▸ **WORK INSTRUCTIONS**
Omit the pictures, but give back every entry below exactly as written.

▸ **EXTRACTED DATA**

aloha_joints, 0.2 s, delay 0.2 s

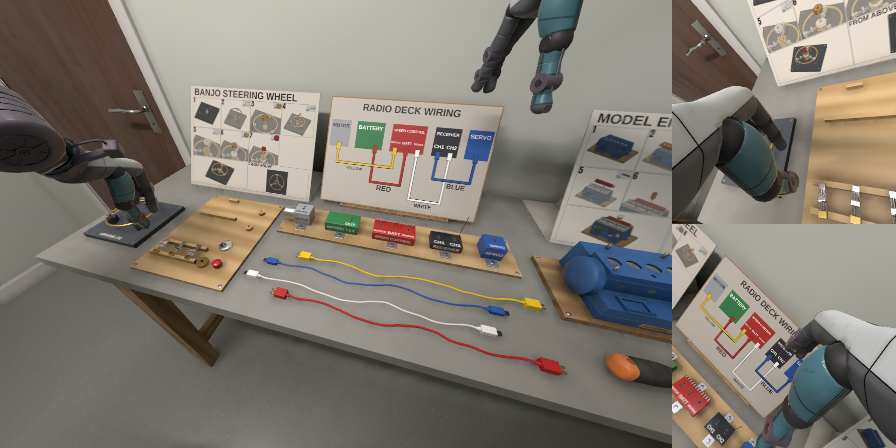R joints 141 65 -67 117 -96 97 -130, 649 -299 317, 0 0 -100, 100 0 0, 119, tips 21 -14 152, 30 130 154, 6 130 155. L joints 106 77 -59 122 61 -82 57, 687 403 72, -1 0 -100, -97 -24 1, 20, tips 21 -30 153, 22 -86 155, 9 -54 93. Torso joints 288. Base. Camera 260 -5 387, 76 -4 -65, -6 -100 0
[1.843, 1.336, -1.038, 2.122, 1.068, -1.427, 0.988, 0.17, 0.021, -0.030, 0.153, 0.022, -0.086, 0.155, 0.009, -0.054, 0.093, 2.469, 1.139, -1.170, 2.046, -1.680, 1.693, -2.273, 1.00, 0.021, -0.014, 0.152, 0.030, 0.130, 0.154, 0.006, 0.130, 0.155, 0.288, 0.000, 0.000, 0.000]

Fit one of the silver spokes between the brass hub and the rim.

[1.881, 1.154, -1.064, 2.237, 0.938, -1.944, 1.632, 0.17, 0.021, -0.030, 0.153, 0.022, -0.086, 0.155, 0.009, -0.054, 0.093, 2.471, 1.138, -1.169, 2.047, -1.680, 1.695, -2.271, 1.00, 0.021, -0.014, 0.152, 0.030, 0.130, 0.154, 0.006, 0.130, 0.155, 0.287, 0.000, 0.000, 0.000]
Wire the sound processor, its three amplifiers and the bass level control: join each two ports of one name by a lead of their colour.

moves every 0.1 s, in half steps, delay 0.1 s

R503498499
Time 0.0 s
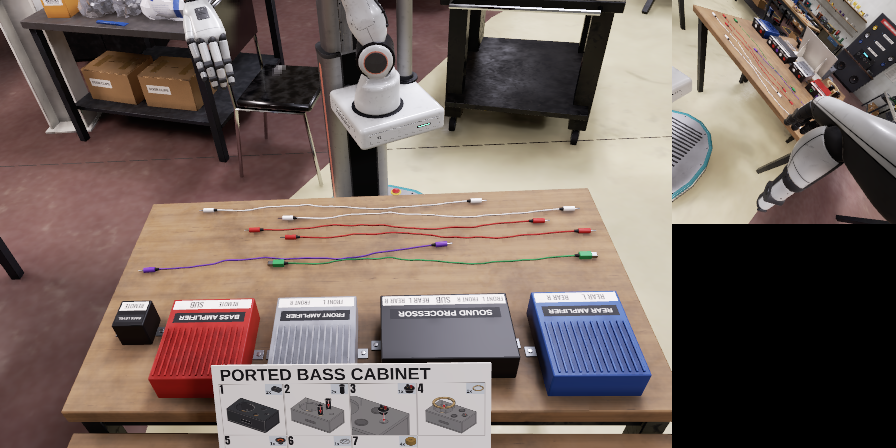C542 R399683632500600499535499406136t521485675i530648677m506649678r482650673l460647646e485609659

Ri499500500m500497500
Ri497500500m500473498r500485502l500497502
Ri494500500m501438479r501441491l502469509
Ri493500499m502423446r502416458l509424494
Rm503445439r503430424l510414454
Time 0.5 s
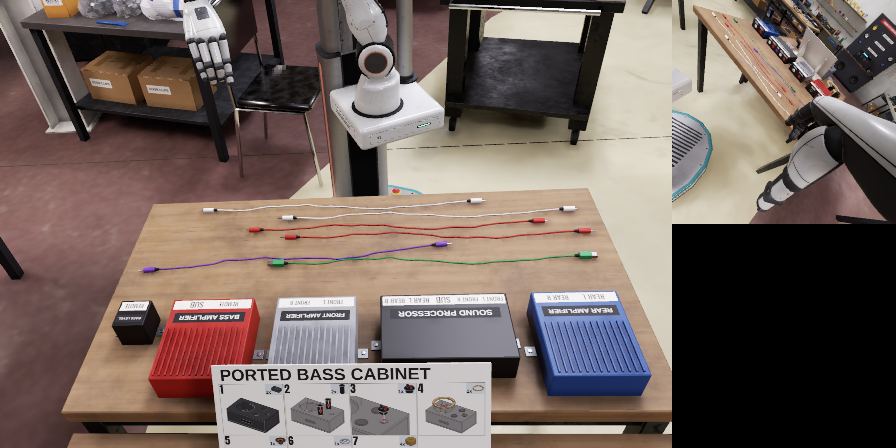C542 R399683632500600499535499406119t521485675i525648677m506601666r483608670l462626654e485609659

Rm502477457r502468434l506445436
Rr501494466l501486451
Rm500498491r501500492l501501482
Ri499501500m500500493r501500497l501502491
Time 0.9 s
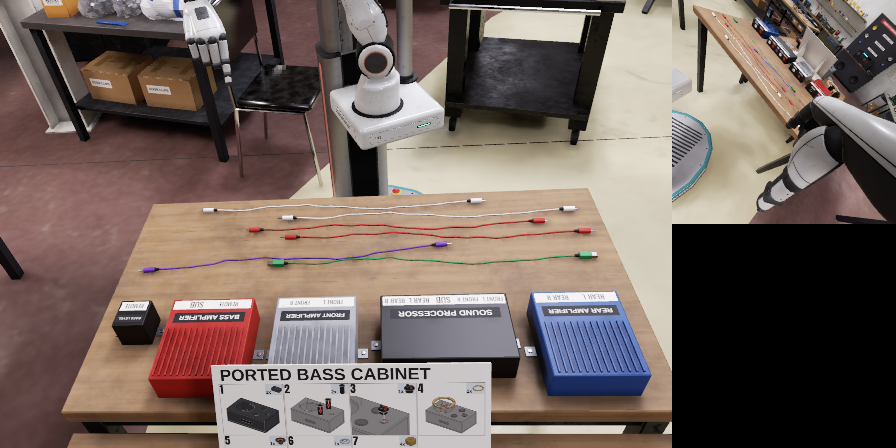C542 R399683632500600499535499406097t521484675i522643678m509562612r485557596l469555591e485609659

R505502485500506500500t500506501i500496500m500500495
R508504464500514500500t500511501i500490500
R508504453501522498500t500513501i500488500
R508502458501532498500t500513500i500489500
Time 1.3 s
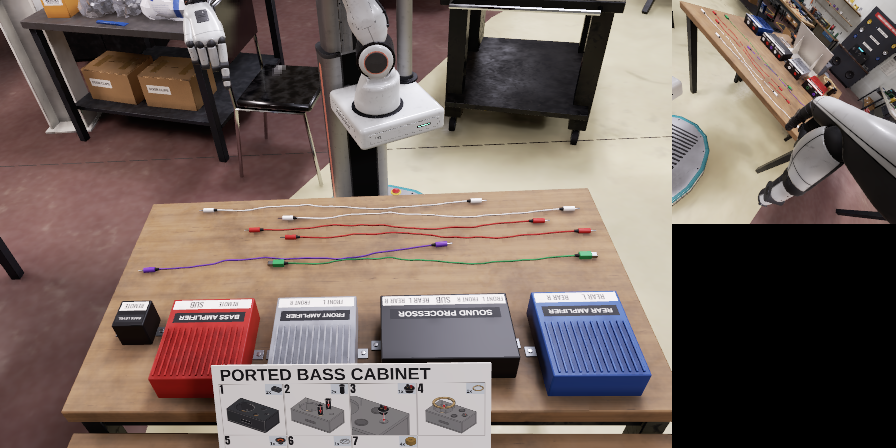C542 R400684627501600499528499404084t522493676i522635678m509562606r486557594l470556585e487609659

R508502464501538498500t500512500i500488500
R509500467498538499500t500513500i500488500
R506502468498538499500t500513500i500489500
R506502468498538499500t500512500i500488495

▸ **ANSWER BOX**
aloha_joints, 0.2 s, delay 0.2 s

R joints 141 65 -67 117 -96 97 -130, 649 -299 317, 0 0 -100, 100 0 0, 119, tips 21 -14 152, 30 130 154, 6 130 155. L joints 106 77 -59 122 61 -82 57, 687 403 72, -1 0 -100, -97 -24 1, 20, tips 21 -30 153, 22 -86 155, 9 -54 93. Torso joints 288. Base. Camera 260 -5 387, 76 -4 -65, -6 -100 0
[1.843, 1.336, -1.038, 2.122, 1.068, -1.427, 0.988, 0.17, 0.021, -0.030, 0.153, 0.022, -0.086, 0.155, 0.009, -0.054, 0.093, 2.469, 1.139, -1.170, 2.046, -1.680, 1.693, -2.273, 1.00, 0.021, -0.014, 0.152, 0.030, 0.130, 0.154, 0.006, 0.130, 0.155, 0.288, 0.000, 0.000, 0.000]

Fit one of the silver spokes between the brass hub and the rim.

[1.881, 1.154, -1.064, 2.237, 0.938, -1.944, 1.632, 0.17, 0.021, -0.030, 0.153, 0.022, -0.086, 0.155, 0.009, -0.054, 0.093, 2.471, 1.138, -1.169, 2.047, -1.680, 1.695, -2.271, 1.00, 0.021, -0.014, 0.152, 0.030, 0.130, 0.154, 0.006, 0.130, 0.155, 0.287, 0.000, 0.000, 0.000]
Wire the sound processor, its three amplifiers and the bass level control: join each two ports of one name by a lead of their colour.

moves every 0.1 s, in half steps, delay 0.1 s

R503498499
Time 0.0 s
C542 R399683632500600499535499406136t521485675i530648677m506649678r482650673l460647646e485609659

Ri499500500m500497500
Ri497500500m500473498r500485502l500497502
Ri494500500m501438479r501441491l502469509
Ri493500499m502423446r502416458l509424494
Rm503445439r503430424l510414454
Time 0.5 s
C542 R399683632500600499535499406119t521485675i525648677m506601666r483608670l462626654e485609659

Rm502477457r502468434l506445436
Rr501494466l501486451
Rm500498491r501500492l501501482
Ri499501500m500500493r501500497l501502491
Time 0.9 s
C542 R399683632500600499535499406097t521484675i522643678m509562612r485557596l469555591e485609659

R505502485500506500500t500506501i500496500m500500495
R508504464500514500500t500511501i500490500
R508504453501522498500t500513501i500488500
R508502458501532498500t500513500i500489500
Time 1.3 s
C542 R400684627501600499528499404084t522493676i522635678m509562606r486557594l470556585e487609659

R508502464501538498500t500512500i500488500
R509500467498538499500t500513500i500488500
R506502468498538499500t500513500i500489500
R506502468498538499500t500512500i500488495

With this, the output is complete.